The next Zanu PF elective congress is in 2019, when a new leader will be chosen.
While the security establishment is deeply loyal to Mugabe, whom they see as a steadying hand amid intense jockeying over his succession in the State and the ruling party, top commanders are said to be backing Vice President Emmerson Mnangagwa to succeed him.
Political analysts this week said while Mugabe may not be happy with how his military chiefs have gotten entangled in Zanu PF’s politics that may not change the fact that the army has emerged as a major Zanu PF power broker in the governing power — rightly or wrongly.
Blessing Miles Tendi, an Oxford scholar, asserts that Mugabe has maintained civilian control over the military through shared ideology, patronage, and the formal and informal power he gets from his position as commander-in-chief and being the most senior remaining figure from Zimbabwe’s nationalist liberation struggle.
As a reward for their loyalty, Mugabe has given security sector officials high-level positions throughout the State and party and also granted the military and other security sector officials choice farms.
When it suits him, Mugabe has even allowed the military to issue statements, lampooning his political rivals, especially Morgan Tsvangirai’s MDC.
In the bloody 2008 elections, Zanu PF’s rivals were bitter that the military had become partisan — fighting in the ruling party’s corner.
More and more, top military chiefs have been pushing the boundaries to the point of taking sides in the on-going debate on Mugabe’s succession.
Piers Pigou, senior consultant at the International Crisis Group, said it would not be unusual for military chiefs to be retired, adding that most of the security force chiefs have been retained on rolling annual contracts for some years now.

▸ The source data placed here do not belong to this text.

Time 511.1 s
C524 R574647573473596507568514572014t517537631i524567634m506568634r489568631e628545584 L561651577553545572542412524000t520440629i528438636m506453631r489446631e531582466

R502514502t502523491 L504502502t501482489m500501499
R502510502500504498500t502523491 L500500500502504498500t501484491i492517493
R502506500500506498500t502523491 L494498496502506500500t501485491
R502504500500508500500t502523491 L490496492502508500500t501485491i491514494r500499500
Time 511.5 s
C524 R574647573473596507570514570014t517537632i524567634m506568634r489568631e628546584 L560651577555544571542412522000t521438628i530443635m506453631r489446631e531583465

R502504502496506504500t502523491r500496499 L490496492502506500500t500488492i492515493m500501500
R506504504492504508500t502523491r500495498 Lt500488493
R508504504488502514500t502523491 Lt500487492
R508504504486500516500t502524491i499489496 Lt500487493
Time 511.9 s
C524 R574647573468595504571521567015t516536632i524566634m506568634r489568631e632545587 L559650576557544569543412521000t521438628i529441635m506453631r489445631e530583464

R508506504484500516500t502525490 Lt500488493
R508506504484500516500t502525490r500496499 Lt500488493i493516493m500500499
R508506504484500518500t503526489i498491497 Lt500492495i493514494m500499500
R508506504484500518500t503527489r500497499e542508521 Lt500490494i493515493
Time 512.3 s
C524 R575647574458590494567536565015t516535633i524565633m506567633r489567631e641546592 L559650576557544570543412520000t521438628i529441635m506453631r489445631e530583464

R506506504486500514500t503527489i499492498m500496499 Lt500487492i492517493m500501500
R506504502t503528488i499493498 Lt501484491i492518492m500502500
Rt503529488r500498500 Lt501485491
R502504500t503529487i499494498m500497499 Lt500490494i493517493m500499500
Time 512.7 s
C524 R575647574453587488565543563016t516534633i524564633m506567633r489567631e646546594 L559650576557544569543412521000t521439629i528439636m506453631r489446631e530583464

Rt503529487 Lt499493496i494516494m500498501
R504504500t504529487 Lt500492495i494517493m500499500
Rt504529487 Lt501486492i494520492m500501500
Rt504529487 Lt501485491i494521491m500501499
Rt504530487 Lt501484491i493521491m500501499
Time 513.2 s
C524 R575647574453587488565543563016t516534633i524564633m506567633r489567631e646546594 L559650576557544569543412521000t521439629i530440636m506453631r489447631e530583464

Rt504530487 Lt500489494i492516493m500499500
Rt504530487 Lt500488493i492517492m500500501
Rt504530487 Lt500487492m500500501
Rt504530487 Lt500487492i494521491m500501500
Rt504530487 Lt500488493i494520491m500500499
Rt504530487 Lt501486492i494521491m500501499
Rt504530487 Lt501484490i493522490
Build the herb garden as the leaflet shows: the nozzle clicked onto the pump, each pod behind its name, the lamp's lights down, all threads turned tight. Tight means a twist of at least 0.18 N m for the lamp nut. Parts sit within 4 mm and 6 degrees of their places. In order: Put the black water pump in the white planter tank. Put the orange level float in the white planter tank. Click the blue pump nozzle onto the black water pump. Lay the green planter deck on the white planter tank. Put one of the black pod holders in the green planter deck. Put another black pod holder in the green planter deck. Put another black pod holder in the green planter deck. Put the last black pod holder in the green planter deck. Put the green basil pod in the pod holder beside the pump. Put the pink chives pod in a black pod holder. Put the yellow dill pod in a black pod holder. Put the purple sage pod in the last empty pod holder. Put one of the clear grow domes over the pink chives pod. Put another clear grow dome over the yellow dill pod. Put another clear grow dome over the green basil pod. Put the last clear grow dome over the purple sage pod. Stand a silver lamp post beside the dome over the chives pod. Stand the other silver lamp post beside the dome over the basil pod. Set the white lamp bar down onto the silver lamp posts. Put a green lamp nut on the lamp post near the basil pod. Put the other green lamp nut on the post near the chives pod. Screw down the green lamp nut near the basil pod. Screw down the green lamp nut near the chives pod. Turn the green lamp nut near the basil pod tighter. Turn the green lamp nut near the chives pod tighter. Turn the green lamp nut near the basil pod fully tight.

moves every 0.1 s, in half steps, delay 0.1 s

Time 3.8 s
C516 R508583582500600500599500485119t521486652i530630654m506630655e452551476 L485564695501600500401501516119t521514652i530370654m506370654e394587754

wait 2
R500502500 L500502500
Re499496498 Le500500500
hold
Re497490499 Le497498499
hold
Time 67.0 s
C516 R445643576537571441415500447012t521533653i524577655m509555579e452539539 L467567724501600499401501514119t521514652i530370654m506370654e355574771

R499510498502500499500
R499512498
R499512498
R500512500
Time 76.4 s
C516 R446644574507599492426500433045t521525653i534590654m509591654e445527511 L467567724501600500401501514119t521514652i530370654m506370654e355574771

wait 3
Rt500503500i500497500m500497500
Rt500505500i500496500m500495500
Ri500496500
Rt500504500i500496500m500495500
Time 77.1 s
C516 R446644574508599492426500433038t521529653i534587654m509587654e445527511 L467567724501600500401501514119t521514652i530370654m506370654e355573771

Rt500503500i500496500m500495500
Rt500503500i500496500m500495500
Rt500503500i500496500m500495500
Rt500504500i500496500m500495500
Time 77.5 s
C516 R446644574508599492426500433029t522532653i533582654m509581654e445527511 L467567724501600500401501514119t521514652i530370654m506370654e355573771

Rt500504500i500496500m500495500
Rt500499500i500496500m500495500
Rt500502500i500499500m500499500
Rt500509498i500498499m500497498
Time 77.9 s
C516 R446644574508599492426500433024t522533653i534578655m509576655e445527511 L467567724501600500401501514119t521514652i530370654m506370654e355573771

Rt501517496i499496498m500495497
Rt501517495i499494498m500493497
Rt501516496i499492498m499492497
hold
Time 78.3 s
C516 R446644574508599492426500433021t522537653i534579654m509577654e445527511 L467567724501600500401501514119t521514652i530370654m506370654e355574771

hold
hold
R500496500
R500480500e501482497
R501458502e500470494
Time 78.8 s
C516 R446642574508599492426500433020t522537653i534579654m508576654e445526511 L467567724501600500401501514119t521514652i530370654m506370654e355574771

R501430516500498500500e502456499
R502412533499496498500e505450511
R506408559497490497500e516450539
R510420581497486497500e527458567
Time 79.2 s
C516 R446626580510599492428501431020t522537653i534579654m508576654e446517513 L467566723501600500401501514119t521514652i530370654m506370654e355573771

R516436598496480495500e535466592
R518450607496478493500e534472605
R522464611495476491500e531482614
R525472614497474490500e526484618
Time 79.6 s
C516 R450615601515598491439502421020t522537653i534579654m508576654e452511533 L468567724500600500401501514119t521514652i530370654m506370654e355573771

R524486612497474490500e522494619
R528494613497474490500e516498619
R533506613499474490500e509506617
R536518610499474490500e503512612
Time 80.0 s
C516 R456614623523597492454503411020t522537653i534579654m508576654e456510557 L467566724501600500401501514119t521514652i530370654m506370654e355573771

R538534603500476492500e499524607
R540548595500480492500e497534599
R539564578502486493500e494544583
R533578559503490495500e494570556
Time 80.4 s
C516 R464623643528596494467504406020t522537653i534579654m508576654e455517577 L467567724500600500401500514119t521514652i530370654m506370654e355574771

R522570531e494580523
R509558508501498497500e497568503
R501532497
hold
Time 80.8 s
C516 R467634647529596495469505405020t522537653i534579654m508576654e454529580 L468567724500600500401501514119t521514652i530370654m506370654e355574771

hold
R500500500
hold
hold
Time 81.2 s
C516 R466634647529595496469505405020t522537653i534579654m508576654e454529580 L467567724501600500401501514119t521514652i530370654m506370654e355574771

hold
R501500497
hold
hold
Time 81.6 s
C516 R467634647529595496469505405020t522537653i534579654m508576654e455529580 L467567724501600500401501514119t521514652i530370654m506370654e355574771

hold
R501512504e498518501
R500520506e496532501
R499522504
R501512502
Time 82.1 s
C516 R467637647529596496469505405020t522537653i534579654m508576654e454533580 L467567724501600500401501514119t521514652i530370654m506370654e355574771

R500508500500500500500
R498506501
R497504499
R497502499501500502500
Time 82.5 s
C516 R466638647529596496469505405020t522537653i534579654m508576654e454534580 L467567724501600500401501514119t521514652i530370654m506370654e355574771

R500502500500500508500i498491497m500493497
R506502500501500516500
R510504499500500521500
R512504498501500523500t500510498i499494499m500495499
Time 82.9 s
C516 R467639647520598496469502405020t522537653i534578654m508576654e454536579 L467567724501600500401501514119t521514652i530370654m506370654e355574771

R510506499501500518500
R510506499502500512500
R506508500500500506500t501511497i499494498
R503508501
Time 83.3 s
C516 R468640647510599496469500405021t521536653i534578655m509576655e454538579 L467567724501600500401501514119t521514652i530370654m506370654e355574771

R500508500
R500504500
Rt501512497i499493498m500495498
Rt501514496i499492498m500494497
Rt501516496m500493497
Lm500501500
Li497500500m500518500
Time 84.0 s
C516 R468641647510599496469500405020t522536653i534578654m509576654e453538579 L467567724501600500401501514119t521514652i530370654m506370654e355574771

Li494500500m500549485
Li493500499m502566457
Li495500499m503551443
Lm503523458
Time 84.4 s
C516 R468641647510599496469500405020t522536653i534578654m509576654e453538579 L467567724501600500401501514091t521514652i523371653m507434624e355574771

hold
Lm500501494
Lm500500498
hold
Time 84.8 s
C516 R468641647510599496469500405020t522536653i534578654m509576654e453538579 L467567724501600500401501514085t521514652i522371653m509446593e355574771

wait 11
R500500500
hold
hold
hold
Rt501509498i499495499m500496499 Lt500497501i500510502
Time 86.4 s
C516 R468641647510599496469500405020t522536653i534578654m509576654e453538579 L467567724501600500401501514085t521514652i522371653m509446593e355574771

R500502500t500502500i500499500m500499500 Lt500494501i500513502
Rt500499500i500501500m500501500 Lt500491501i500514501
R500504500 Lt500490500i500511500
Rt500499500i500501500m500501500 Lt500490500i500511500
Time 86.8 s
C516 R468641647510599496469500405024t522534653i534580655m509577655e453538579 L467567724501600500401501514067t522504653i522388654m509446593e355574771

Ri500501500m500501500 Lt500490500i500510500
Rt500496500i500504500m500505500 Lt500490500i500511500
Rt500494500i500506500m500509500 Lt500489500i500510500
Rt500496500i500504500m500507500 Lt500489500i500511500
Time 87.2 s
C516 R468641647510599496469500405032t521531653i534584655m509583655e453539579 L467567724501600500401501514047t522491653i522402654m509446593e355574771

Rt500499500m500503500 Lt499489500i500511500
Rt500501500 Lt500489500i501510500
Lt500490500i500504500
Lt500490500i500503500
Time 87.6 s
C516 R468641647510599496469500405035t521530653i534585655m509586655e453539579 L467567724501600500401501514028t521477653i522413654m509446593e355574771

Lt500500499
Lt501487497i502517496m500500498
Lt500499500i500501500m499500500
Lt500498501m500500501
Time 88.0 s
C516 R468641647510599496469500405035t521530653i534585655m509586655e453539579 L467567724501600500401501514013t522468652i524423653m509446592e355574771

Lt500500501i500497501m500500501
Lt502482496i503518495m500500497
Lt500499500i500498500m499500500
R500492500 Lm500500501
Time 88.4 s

“As such, Mugabe has retained the option of retiring senior security figures for some time now. His direct reference to retiring these commanders is sufficiently opaque to keep his options open on the timing; it could be interpreted as a threat to remind, as his reference to accommodating them in government could be interpreted as an olive branch. Once again, we see Mugabe keeping his options open, although he had never been so publicly explicit about these retirements,” said Pigou.
United Kingdom-based politics expert, Stephen Chan, said Mugabe “has to do this very, very carefully because those generals provide a very great deal of political strength.”
“Having said that it’s normal in militaries around the world for generals to be retired at a certain age. This is so that there be can a constant dynamic renewal in the military,” he said.
“The first role of the military is to defend the country. And you have to have leaders that are absolutely up to date with modern ways of conducting the defence of the country.
“Even in Great Britain, the most senior generals get one term at the top and they are replaced in what they call the chairman of the defence staff and then they have to go. So this would not be abnormal. However, here it’s a dangerous political game.”
With Mugabe’s wife Grace emerging as a potential successor to the veteran president after openly challenging her husband at a women’s league national assembly meeting in Harare two weeks ago to name his preferred heir, experts are warning that if the incumbent passes the reins to a successor that is not acceptable to the military it may backfire.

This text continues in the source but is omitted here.